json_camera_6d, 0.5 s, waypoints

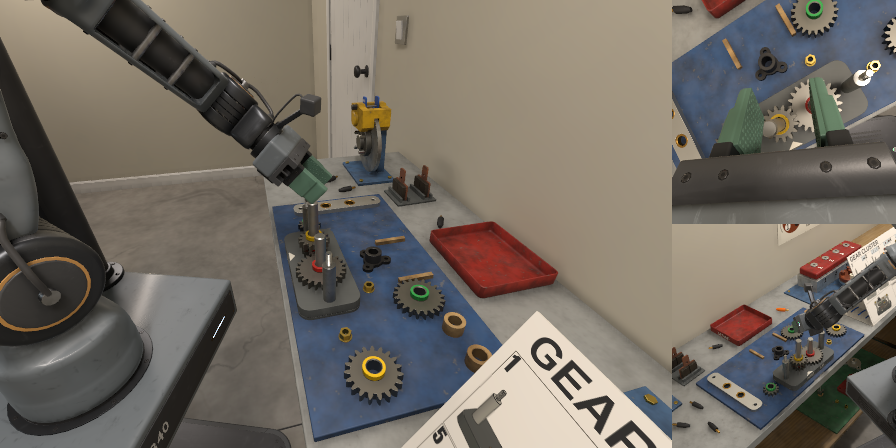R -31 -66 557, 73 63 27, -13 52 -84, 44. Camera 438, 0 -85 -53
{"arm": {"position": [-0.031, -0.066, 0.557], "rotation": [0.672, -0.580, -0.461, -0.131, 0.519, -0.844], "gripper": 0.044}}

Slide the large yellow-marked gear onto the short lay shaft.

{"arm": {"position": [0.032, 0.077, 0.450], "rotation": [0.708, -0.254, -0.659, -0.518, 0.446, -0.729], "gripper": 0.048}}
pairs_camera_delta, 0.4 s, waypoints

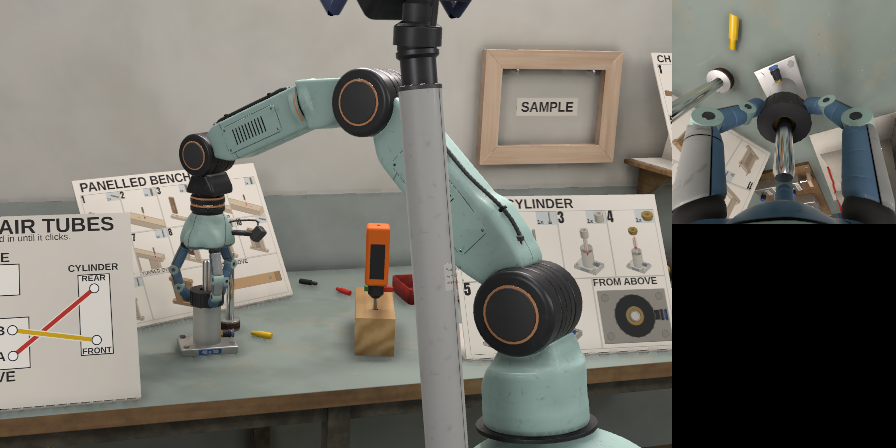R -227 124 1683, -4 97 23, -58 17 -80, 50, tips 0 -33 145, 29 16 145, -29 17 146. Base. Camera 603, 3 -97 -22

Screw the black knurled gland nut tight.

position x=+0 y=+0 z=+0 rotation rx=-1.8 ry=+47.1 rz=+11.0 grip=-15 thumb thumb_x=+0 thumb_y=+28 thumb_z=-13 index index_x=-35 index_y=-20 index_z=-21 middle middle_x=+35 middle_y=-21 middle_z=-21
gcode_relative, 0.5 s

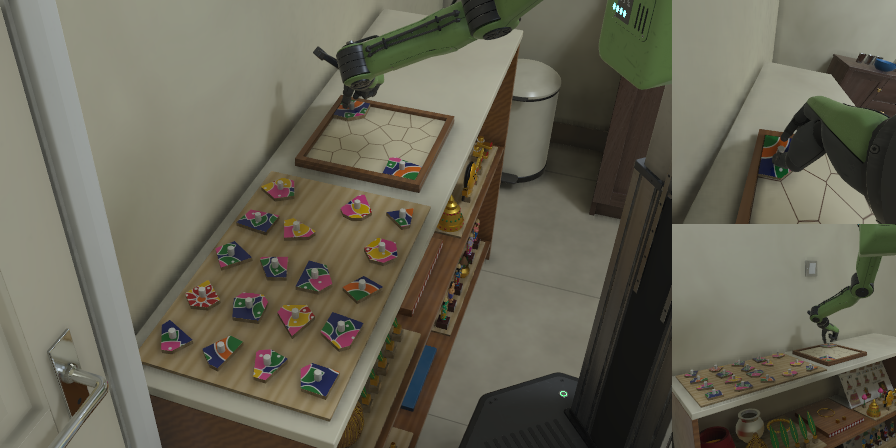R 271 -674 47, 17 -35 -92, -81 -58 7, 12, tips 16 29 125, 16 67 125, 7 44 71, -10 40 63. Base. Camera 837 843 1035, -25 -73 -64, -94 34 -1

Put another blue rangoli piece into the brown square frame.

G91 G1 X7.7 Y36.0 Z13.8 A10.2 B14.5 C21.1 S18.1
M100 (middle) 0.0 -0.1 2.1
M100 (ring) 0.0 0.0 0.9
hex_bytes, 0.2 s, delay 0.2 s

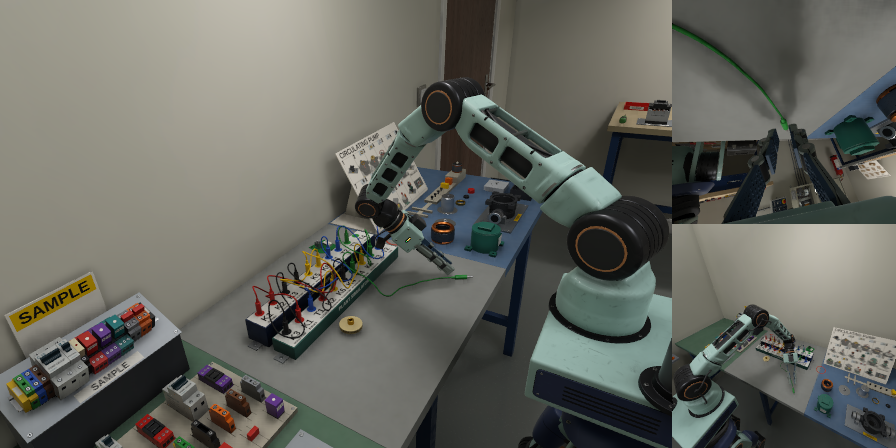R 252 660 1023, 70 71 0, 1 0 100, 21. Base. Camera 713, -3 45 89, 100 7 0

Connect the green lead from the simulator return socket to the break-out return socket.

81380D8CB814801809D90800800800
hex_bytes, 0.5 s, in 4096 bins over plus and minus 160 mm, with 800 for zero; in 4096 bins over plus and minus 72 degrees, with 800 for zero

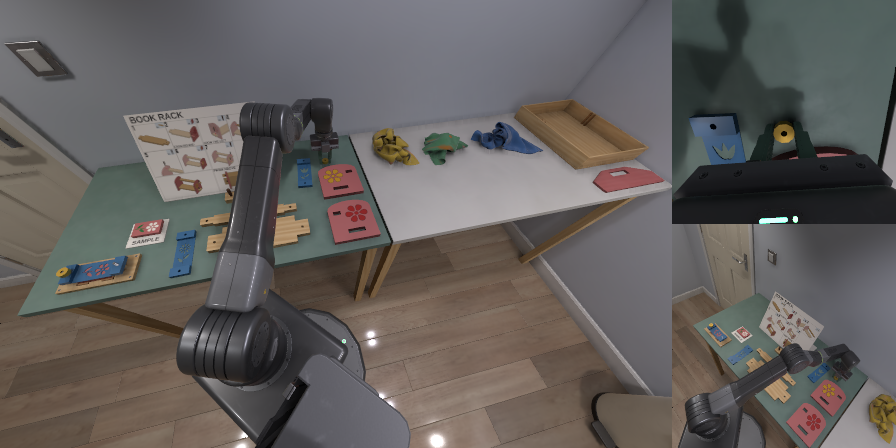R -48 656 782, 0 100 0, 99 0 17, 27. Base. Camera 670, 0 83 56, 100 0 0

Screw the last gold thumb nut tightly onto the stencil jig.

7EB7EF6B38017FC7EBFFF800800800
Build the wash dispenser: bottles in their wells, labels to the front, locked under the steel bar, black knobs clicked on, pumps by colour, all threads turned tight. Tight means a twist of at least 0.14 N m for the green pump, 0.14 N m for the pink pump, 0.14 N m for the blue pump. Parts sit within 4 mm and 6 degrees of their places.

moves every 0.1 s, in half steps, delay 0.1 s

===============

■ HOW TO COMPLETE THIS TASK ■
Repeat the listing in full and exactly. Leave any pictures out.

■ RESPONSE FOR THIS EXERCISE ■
json_camera_6d, 0.5 s, waypoints

R -31 -66 557, 73 63 27, -13 52 -84, 44. Camera 438, 0 -85 -53
{"arm": {"position": [-0.031, -0.066, 0.557], "rotation": [0.672, -0.580, -0.461, -0.131, 0.519, -0.844], "gripper": 0.044}}

Slide the large yellow-marked gear onto the short lay shaft.

{"arm": {"position": [0.032, 0.077, 0.450], "rotation": [0.708, -0.254, -0.659, -0.518, 0.446, -0.729], "gripper": 0.048}}
pairs_camera_delta, 0.4 s, waypoints

R -227 124 1683, -4 97 23, -58 17 -80, 50, tips 0 -33 145, 29 16 145, -29 17 146. Base. Camera 603, 3 -97 -22

Screw the black knurled gland nut tight.

position x=+0 y=+0 z=+0 rotation rx=-1.8 ry=+47.1 rz=+11.0 grip=-15 thumb thumb_x=+0 thumb_y=+28 thumb_z=-13 index index_x=-35 index_y=-20 index_z=-21 middle middle_x=+35 middle_y=-21 middle_z=-21
gcode_relative, 0.5 s

R 271 -674 47, 17 -35 -92, -81 -58 7, 12, tips 16 29 125, 16 67 125, 7 44 71, -10 40 63. Base. Camera 837 843 1035, -25 -73 -64, -94 34 -1

Put another blue rangoli piece into the brown square frame.

G91 G1 X7.7 Y36.0 Z13.8 A10.2 B14.5 C21.1 S18.1
M100 (middle) 0.0 -0.1 2.1
M100 (ring) 0.0 0.0 0.9
hex_bytes, 0.2 s, delay 0.2 s

R 252 660 1023, 70 71 0, 1 0 100, 21. Base. Camera 713, -3 45 89, 100 7 0

Connect the green lead from the simulator return socket to the break-out return socket.

81380D8CB814801809D90800800800
hex_bytes, 0.5 s, in 4096 bins over plus and minus 160 mm, with 800 for zero; in 4096 bins over plus and minus 72 degrees, with 800 for zero

R -48 656 782, 0 100 0, 99 0 17, 27. Base. Camera 670, 0 83 56, 100 0 0

Screw the last gold thumb nut tightly onto the stencil jig.

7EB7EF6B38017FC7EBFFF800800800
Build the wash dispenser: bottles in their wells, labels to the front, locked under the steel bar, black knobs clicked on, pumps by colour, all threads turned tight. Tight means a twist of at least 0.14 N m for the green pump, 0.14 N m for the pink pump, 0.14 N m for the blue pump. Parts sit within 4 mm and 6 degrees of their places.

moves every 0.1 s, in half steps, delay 0.1 s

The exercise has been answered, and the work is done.